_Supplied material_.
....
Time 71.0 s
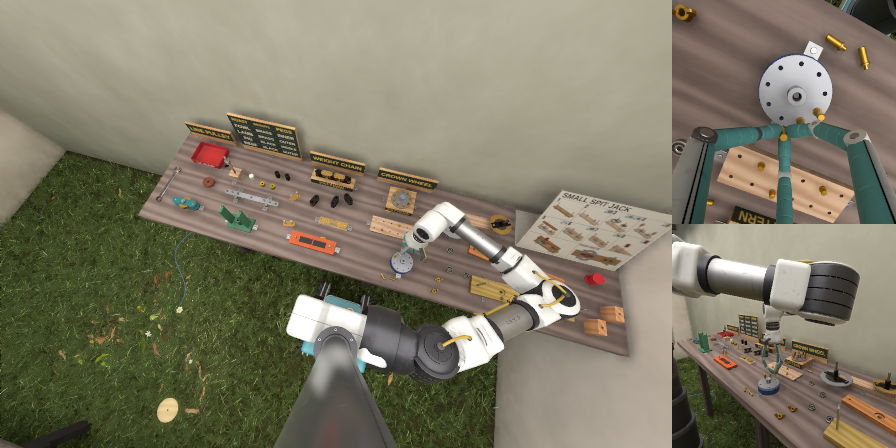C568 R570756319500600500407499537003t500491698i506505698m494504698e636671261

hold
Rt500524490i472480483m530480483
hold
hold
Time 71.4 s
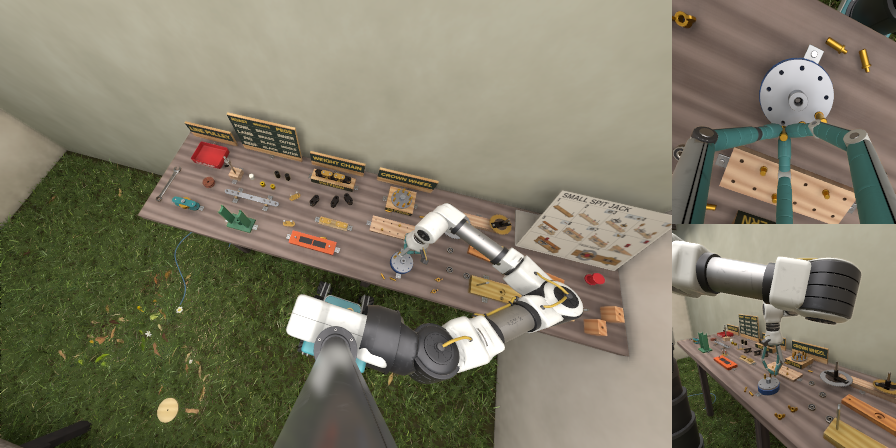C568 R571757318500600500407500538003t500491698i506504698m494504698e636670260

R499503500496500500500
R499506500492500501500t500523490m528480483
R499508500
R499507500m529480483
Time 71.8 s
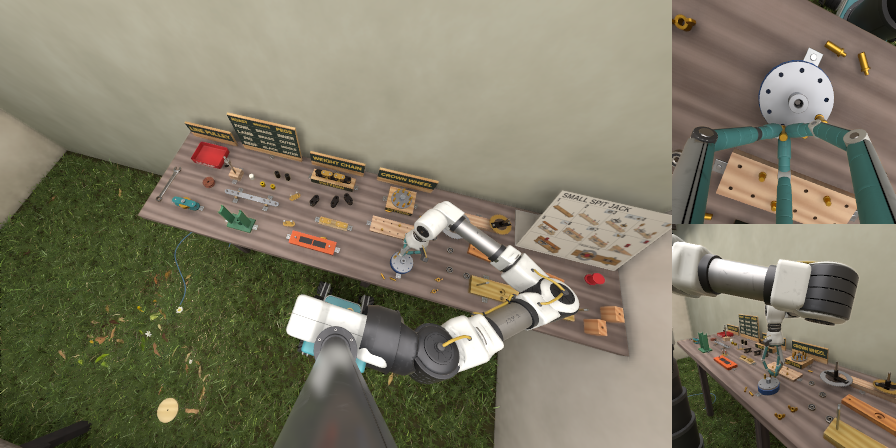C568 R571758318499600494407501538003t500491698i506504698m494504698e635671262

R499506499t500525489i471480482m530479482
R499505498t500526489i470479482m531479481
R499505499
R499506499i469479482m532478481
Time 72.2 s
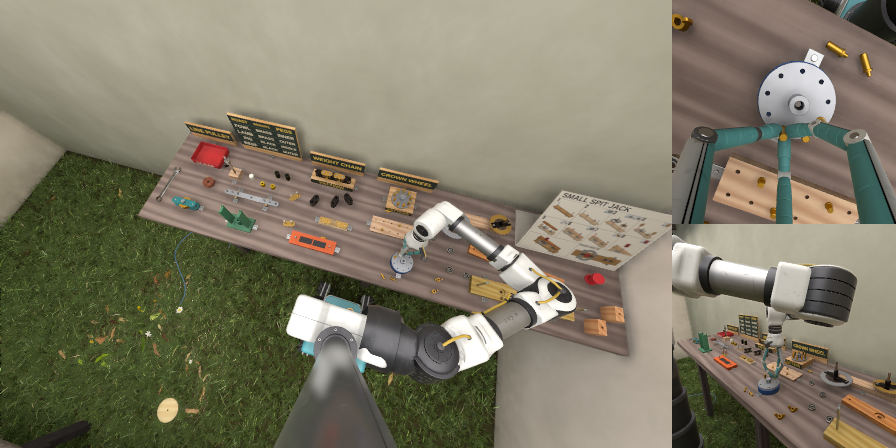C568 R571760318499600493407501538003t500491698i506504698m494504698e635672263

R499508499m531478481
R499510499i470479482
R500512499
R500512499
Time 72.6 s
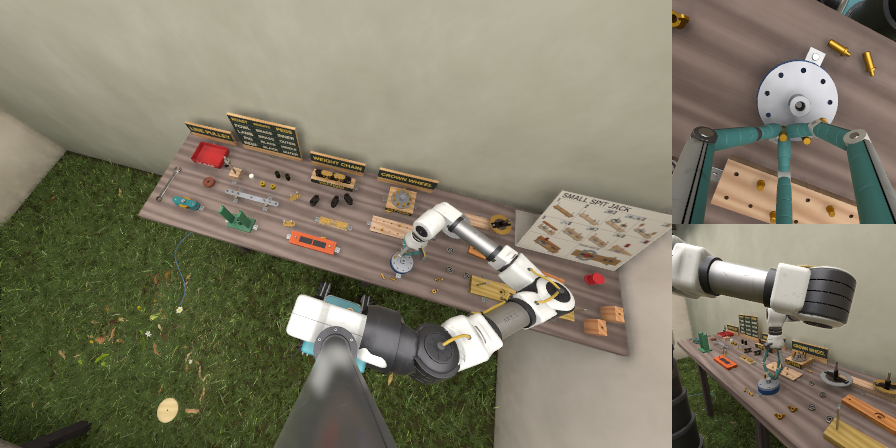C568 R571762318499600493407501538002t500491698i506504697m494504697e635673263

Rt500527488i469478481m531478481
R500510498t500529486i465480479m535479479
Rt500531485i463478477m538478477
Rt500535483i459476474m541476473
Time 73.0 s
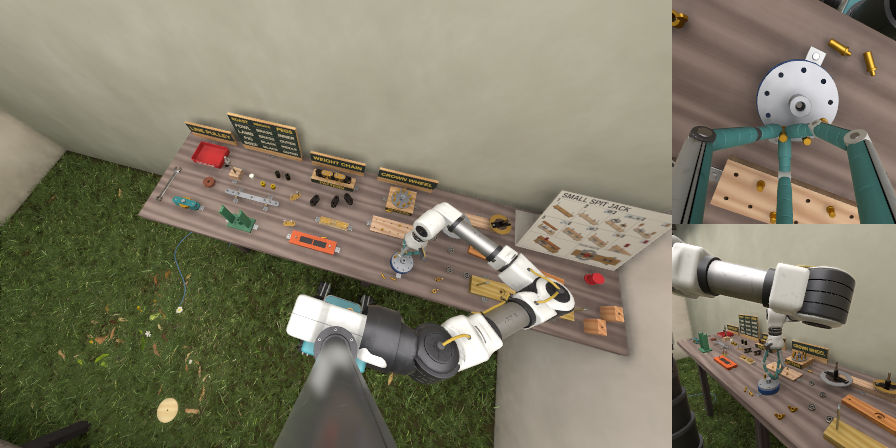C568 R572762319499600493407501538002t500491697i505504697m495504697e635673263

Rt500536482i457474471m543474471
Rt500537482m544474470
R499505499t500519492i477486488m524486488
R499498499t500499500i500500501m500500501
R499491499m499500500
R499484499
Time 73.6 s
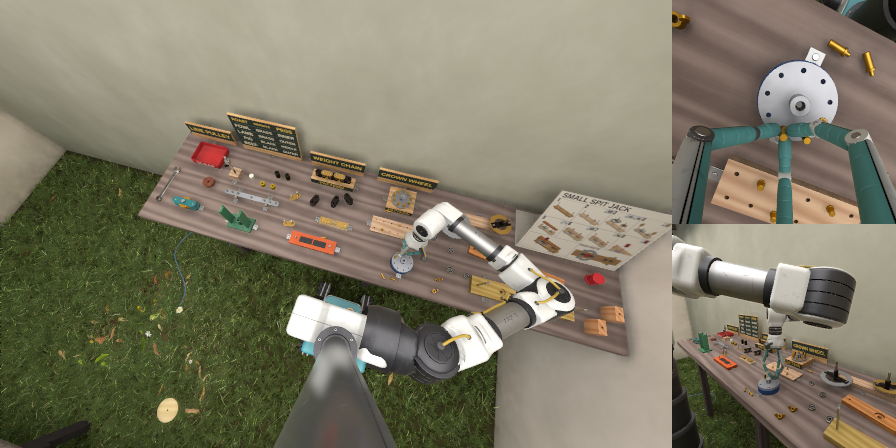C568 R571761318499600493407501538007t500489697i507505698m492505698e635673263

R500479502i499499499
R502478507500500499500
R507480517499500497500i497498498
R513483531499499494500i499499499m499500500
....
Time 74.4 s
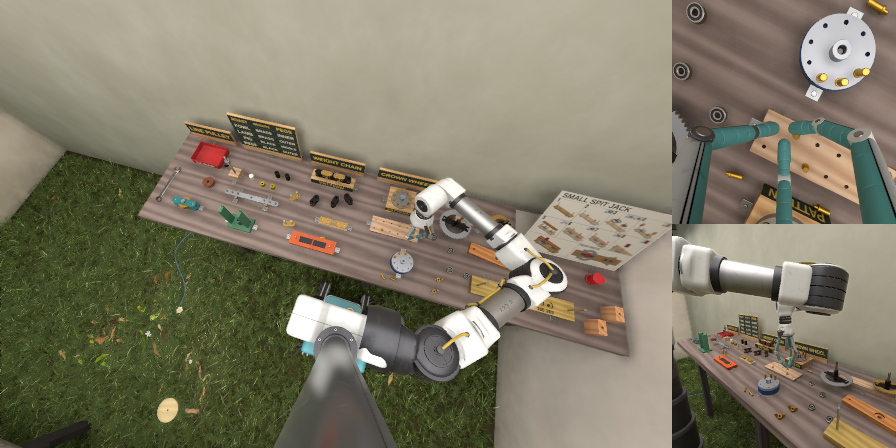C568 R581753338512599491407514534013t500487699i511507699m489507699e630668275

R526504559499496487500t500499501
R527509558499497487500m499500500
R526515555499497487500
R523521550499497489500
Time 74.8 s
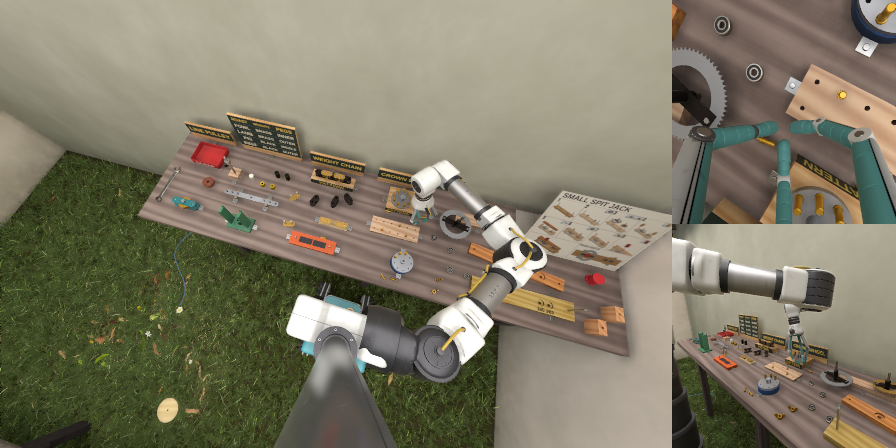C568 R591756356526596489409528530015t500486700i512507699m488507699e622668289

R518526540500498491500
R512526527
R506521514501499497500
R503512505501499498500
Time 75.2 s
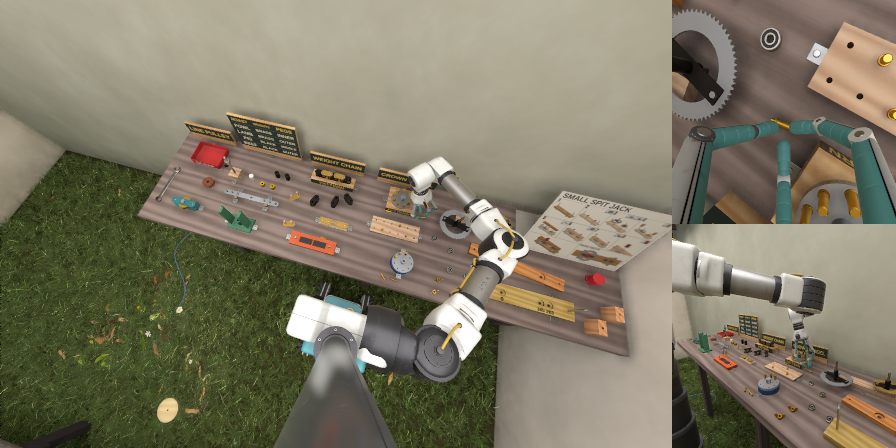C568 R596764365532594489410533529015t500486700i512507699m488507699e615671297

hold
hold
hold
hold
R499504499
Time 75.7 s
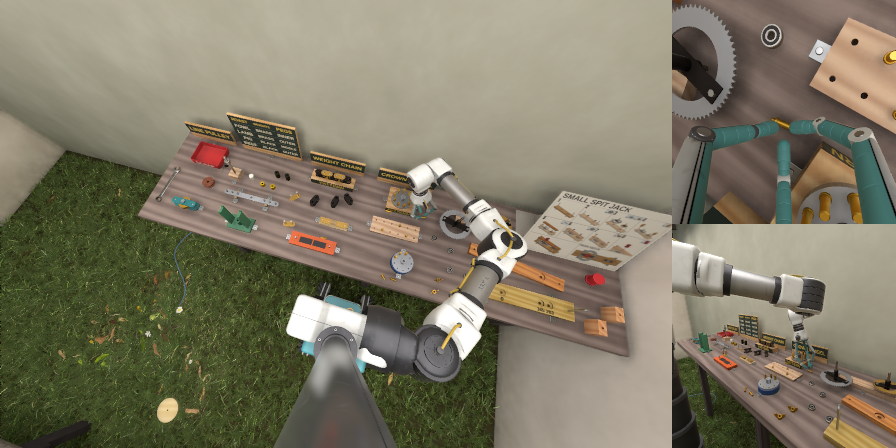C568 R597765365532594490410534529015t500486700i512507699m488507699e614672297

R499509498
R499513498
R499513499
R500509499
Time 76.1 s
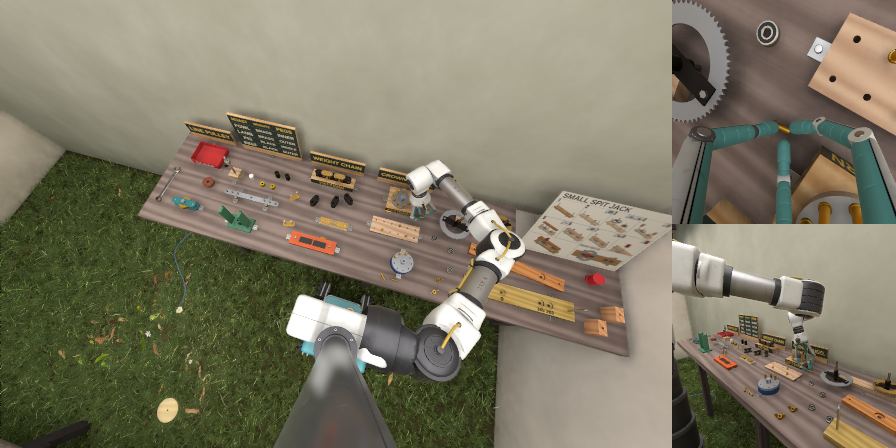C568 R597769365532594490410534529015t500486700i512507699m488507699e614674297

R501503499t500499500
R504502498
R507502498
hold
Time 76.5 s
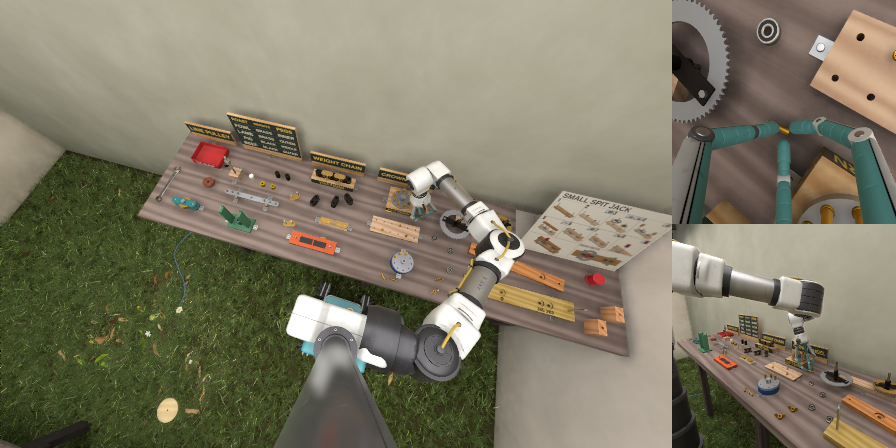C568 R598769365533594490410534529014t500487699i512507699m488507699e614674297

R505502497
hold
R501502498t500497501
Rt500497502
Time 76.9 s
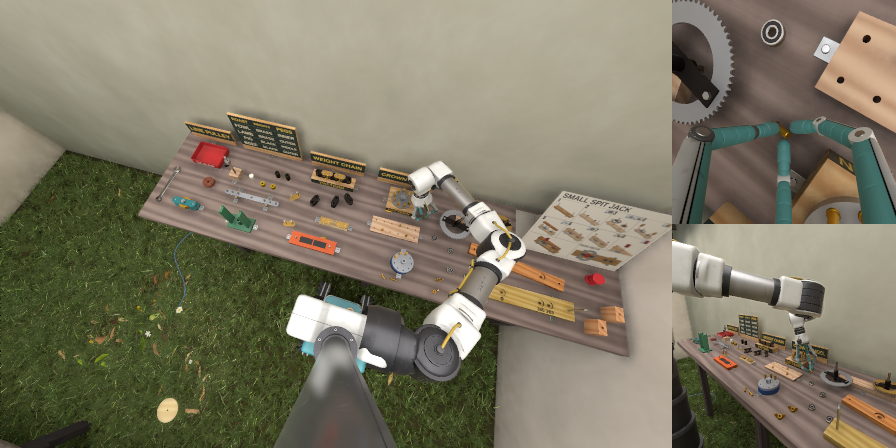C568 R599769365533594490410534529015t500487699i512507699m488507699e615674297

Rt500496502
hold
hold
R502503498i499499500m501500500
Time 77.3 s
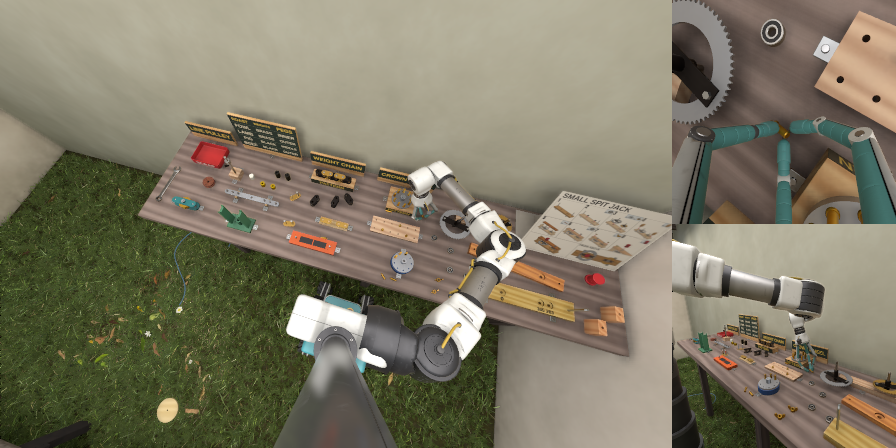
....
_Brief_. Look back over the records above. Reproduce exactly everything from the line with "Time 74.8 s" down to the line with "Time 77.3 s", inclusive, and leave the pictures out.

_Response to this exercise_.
Time 74.8 s
C568 R591756356526596489409528530015t500486700i512507699m488507699e622668289

R518526540500498491500
R512526527
R506521514501499497500
R503512505501499498500
Time 75.2 s
C568 R596764365532594489410533529015t500486700i512507699m488507699e615671297

hold
hold
hold
hold
R499504499
Time 75.7 s
C568 R597765365532594490410534529015t500486700i512507699m488507699e614672297

R499509498
R499513498
R499513499
R500509499
Time 76.1 s
C568 R597769365532594490410534529015t500486700i512507699m488507699e614674297

R501503499t500499500
R504502498
R507502498
hold
Time 76.5 s
C568 R598769365533594490410534529014t500487699i512507699m488507699e614674297

R505502497
hold
R501502498t500497501
Rt500497502
Time 76.9 s
C568 R599769365533594490410534529015t500487699i512507699m488507699e615674297

Rt500496502
hold
hold
R502503498i499499500m501500500
Time 77.3 s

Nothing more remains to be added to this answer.